ETL pipelines have a reputation for becoming the most expensive thing to maintain in a data stack. They break silently, they're hard to debug when they do, and the "quick fix" approach to building them turns into months of technical debt. The underlying problems are usually the same: no idempotency, no schema change handling, no incremental logic, and no observability.

This post covers the patterns that keep ETL pipelines maintainable: incremental extraction, idempotent loading, schema change detection, and the tooling choices that reduce operational burden.

The two failure modes of naive ETL

Failure mode 1: Full re-sync every run. The simplest ETL pattern — delete everything, re-pull from source, reload — works until the source has 5M records and the re-pull takes 3 hours. Then a network blip halfway through leaves the destination in a broken half-loaded state. Or the source rate-limits you. Or the destination has downstream consumers who are now looking at a partially loaded table.

Failure mode 2: No change tracking.

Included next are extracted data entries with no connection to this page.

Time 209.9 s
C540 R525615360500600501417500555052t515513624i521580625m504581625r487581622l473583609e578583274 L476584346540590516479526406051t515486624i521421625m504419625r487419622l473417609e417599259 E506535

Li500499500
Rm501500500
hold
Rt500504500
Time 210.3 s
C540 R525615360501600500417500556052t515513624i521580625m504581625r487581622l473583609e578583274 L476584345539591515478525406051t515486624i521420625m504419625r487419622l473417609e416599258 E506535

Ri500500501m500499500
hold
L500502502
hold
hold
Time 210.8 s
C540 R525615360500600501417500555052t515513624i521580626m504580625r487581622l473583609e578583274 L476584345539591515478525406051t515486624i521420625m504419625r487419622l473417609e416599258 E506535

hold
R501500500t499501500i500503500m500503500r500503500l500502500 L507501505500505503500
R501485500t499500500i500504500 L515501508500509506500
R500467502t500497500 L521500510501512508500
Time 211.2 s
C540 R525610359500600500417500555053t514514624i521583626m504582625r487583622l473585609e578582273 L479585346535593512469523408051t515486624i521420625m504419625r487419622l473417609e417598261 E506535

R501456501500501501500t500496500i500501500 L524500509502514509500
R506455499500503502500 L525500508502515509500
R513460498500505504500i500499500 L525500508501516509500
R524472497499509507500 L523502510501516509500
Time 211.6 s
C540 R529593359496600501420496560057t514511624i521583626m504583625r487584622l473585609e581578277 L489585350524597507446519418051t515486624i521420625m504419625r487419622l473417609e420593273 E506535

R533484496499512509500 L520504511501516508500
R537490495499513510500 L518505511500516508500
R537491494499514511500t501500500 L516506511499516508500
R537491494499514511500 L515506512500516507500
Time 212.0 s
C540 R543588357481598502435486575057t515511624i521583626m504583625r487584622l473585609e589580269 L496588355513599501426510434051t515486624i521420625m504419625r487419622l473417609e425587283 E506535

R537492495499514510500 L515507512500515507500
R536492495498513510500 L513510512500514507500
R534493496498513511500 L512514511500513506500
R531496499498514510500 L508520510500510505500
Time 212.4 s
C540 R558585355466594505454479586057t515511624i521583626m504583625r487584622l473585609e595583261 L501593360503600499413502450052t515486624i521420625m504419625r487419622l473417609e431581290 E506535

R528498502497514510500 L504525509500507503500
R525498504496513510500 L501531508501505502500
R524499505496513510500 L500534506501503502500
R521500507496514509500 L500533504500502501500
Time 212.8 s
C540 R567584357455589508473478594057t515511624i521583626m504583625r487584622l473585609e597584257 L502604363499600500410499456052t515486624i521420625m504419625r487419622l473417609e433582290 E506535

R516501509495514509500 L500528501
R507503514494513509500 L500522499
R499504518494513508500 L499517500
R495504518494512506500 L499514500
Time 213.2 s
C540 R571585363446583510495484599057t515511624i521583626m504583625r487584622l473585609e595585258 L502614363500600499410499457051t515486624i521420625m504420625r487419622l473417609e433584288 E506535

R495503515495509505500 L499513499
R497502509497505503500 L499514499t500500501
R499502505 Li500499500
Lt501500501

Running a delta sync without proper change tracking means you either miss updates (you only capture new rows, not modified ones) or you re-process rows that haven't changed (wasted compute and idempotency failures).

The correct pattern for production ETL is incremental extraction with idempotent loading.

Incremental extraction

For most source systems, you need to track what you've already processed. Two strategies:

High-water mark: track the updated_at timestamp of the last processed record. On each run, pull only records where updated_at > last_high_water_mark.

python

import psycopg2
from datetime import datetime

def extract_incremental(source_conn, table: str, last_synced_at: datetime) -> list[dict]:
    with source_conn.cursor() as cur:
        cur.execute(
            f"SELECT * FROM {table} WHERE updated_at > %s ORDER BY updated_at ASC",
            (last_synced_at,),
        )
        columns = [desc[0] for desc in cur.description]
        rows = cur.fetchall()
        return [dict(zip(columns, row)) for row in rows]

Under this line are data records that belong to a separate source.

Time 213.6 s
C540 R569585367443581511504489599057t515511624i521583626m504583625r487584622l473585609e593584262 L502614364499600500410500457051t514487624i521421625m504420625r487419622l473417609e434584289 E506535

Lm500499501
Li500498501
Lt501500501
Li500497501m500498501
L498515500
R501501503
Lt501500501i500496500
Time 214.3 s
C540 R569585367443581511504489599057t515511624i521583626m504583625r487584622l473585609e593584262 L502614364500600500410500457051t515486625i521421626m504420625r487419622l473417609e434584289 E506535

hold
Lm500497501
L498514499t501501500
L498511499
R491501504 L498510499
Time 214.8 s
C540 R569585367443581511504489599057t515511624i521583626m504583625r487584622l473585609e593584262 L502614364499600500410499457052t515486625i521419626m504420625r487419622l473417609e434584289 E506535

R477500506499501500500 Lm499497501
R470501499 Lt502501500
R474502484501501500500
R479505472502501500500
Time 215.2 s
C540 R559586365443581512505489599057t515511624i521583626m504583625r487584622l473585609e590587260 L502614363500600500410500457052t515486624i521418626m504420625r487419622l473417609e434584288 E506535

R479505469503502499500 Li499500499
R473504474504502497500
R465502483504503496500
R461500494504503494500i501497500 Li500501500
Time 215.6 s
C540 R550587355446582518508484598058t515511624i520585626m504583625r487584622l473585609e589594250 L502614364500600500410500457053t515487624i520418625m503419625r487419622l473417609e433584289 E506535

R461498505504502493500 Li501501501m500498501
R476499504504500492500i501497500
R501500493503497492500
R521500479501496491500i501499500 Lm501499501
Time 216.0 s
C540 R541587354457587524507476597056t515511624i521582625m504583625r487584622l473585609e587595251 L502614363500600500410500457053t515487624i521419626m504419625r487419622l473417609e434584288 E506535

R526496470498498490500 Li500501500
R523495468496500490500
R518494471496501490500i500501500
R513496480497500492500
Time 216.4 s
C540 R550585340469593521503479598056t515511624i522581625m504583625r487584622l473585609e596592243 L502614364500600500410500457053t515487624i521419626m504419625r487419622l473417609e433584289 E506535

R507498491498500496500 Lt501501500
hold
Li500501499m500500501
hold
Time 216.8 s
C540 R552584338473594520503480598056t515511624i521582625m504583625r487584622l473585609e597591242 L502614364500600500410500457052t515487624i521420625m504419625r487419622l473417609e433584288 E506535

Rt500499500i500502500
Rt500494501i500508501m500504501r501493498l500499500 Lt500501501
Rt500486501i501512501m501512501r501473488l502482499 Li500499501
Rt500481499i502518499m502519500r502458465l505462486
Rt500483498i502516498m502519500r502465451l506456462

def get_high_water_mark(state_conn, pipeline_id: str) -> datetime:
    with state_conn.cursor() as cur:
        cur.execute(
            "SELECT last_synced_at FROM pipeline_state WHERE pipeline_id = %s",
            (pipeline_id,),
        )
        result = cur.fetchone()
        return result[0] if result else datetime(2020, 1, 1)

def update_high_water_mark(state_conn, pipeline_id: str, new_mark: datetime):
    with state_conn.cursor() as cur:
        cur.execute(
            """INSERT INTO pipeline_state (pipeline_id, last_synced_at)
               VALUES (%s, %s)
               ON CONFLICT (pipeline_id) DO UPDATE SET last_synced_at = EXCLUDED.last_synced_at""",
            (pipeline_id, new_mark),
        )
        state_conn.commit()

Store the high-water mark in a separate state table, not in memory or a file. A deployment or crash between syncs should not lose the position.

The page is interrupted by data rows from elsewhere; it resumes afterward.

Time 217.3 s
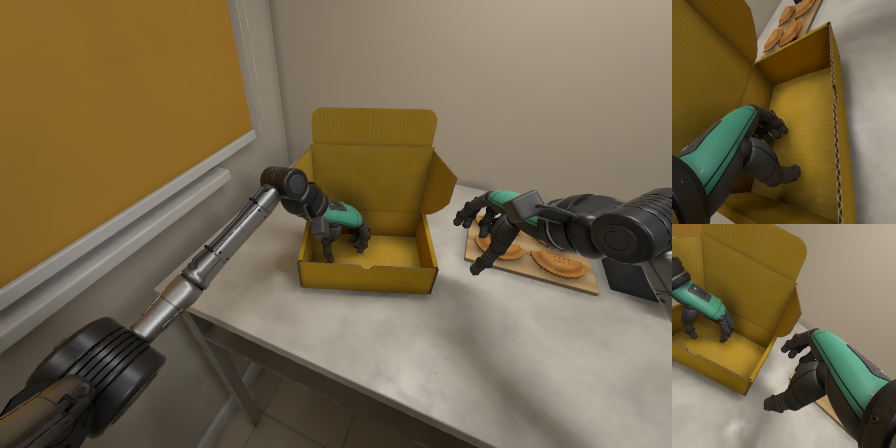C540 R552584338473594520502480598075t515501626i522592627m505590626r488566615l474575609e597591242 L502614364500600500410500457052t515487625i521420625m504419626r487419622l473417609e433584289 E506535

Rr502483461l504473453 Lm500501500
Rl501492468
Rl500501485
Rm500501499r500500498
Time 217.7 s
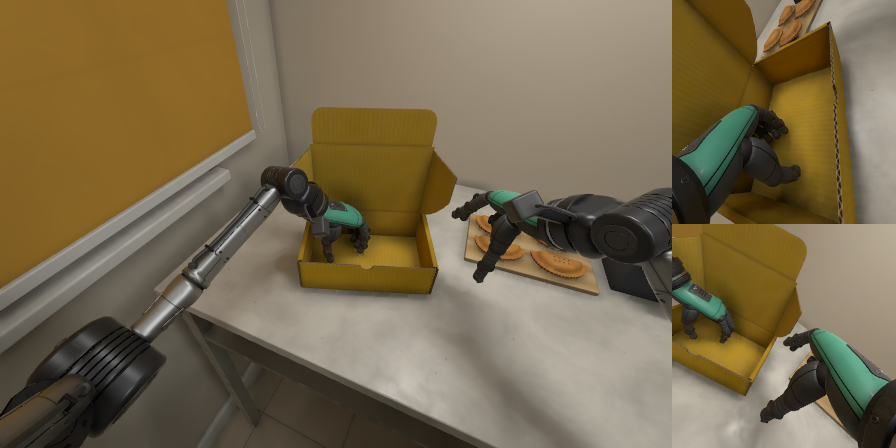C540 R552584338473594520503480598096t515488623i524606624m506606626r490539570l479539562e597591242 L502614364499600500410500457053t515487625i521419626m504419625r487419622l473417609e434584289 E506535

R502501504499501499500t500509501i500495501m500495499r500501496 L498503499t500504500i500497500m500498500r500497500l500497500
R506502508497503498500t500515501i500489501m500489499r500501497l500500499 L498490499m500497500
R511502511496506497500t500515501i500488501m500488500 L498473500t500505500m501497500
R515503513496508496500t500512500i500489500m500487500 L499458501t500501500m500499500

CDC (Change Data Capture): for databases that support it (PostgreSQL with logical replication, MySQL with binlog), CDC captures every row change at the database level — including updates and deletes. The extraction tool subscribes to the database's change stream and processes events in order. Debezium is the standard open-source CDC tool; Fivetran and Airbyte both support CDC connectors for major databases.

CDC is more complex to set up but more complete: high-water mark misses hard-deletes (deleted rows have no updated_at). If you need to propagate deletes to the destination, CDC is the only reliable option.

Idempotent loading

An ETL pipeline that fails halfway through must be re-runnable without corrupting data. This requires idempotent load operations.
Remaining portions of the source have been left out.